Do Single Mothers Raise Bad Sons?
There are numerous times that I have been told that I am to hard on my son. Then there are times that I am told that I am not hard enough on him. I have also been told that I am a great mother. And I have been told that being a single parent is the hardest thing a mother can be.
When I found out that I was having a child, I knew I was going to be doing it without a father involved. Single parent life here I come. Immediately I called my family to tell them the news. Needing to know what their response would be, I didn’t hesitate.
Knowing that I would not be able to do this on my own. I started thinking about my support system. As the next few weeks passed by, I enlisted a few family members into the inner circle. People I knew that would undoubtedly be there. It was funny how they were the ones who were not in my everyday life at this point.

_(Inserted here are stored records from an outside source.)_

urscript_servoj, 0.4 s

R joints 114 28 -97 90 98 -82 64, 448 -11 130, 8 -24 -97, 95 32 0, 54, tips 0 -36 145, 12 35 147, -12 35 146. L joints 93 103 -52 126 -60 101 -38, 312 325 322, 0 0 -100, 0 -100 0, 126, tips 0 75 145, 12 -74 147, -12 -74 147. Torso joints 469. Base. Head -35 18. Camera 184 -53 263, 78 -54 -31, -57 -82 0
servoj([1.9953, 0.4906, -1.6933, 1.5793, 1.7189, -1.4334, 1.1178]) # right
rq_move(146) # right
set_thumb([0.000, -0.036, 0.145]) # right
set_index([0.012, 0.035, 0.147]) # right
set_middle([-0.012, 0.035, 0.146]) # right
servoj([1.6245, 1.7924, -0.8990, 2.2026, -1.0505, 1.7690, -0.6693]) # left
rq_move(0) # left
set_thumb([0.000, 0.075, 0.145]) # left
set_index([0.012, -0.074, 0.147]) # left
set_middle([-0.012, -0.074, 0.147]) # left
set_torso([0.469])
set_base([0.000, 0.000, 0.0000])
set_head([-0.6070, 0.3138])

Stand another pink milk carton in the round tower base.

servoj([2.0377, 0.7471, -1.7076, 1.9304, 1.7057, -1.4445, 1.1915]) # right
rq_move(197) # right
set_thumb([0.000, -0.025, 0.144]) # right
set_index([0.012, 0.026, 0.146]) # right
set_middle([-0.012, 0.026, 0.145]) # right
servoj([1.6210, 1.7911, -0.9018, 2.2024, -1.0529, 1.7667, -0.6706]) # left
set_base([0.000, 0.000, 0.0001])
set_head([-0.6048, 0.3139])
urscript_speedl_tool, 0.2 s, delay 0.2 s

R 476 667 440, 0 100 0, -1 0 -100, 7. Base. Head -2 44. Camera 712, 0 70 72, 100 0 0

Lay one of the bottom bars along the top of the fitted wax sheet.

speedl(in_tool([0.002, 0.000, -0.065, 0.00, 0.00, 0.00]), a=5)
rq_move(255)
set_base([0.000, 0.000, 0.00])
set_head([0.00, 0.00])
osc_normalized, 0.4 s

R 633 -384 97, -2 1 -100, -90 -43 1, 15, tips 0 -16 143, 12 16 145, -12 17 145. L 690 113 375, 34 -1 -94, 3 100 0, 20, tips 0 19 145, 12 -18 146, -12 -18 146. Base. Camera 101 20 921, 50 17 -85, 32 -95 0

Sooner then I expected, into the world came my son. Doing everything I knew and more included going to numerous child development classes. Classes that teach you to learn your child from the beginning. How to interact with them on an eye level.
Discipline was a big thing for my family. The balance of making sure they understood why they were getting disciplined was a big issue for me. Combining my knowledge with theirs really helped me to see better.
This world is full of opinions. The simple matter of fact is that if you have a great support system, your child will turn out to be a great child. No he does not have a father in his life. But he does have a lot of uncles to bond with. And God parents who are parents of their own.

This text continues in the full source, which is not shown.